Share my learning's: MapReduce Real time Example 2:

Example 2:

Problem statement:
Call Data Record (CDR) Analytics:

write a map reduce code to find out all phone numbers who are making more than 60 mins of STD calls. Here if STD Flag is 1 that means it was as STD Call.
By identifying such subscribers, telcome company wants to offer them STD(Long Distance) Pack which would efficient for them instead spending more money without that package.

Telecom company keeps records for its subscribers in specific format.

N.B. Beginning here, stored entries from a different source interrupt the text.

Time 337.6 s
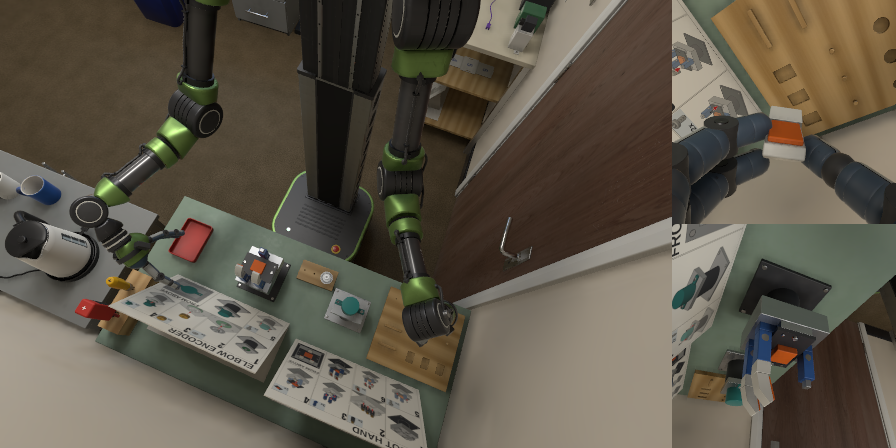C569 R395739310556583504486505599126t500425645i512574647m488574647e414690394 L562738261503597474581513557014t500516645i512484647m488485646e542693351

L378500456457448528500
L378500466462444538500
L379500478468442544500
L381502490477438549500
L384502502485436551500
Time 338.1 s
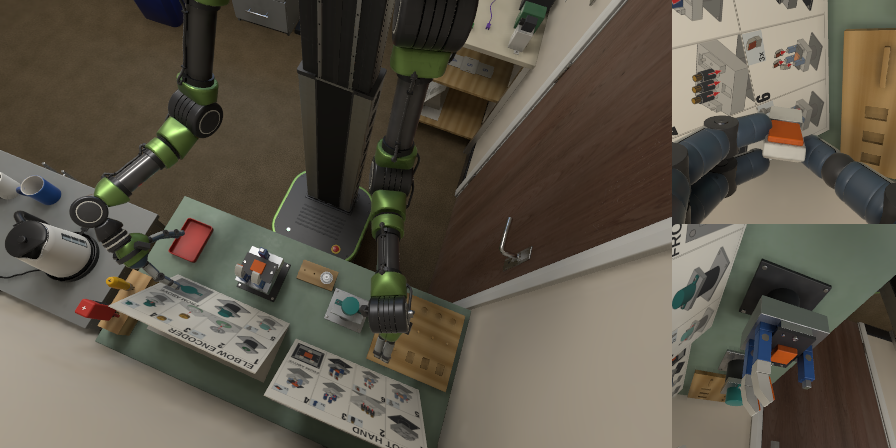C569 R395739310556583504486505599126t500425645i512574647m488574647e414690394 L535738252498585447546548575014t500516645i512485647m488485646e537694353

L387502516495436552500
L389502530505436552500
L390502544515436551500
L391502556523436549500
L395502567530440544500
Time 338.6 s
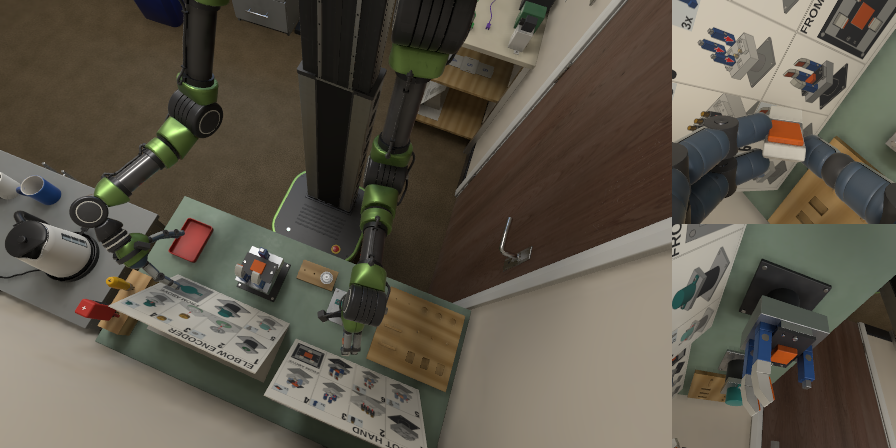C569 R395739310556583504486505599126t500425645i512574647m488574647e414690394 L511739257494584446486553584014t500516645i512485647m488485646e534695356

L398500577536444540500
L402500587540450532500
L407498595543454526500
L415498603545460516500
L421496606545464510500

Consider the following format:
FromPhoneNumber|ToPhoneNumber|CallStartTime|CallEndTime|STDFlag

The data in log files and looks like as shown below.

FromPhoneNumber|ToPhoneNumber|CallStartTime|CallEndTime|STDFlag
9665128505|8983006310|2015-03-01 09:08:10|2015-03-01 10:12:15|1
9665128505|8983006310|2015-03-01 07:08:10|2015-03-01 08:12:15|0
9665128505|8983006310|2015-03-01 09:08:10|2015-03-01 09:12:15|1
9665128505|8983006310|2015-03-01 09:08:10|2015-03-01 10:12:15|0
9665128506|8983006310|2015-03-01 09:08:10|2015-03-01 10:12:15|1
9665128507|8983006310|2015-03-01 09:08:10|2015-03-01 10:12:15|1

Firstly, we should understand the data in the logs, Here the first column is FromPhoneNumber , second is ToPhoneNumber and so on.

Our main focus is to write a mapper class that should emit the FromPhoneNumber and Call_time as intermediate key-value pairs to reducer phase.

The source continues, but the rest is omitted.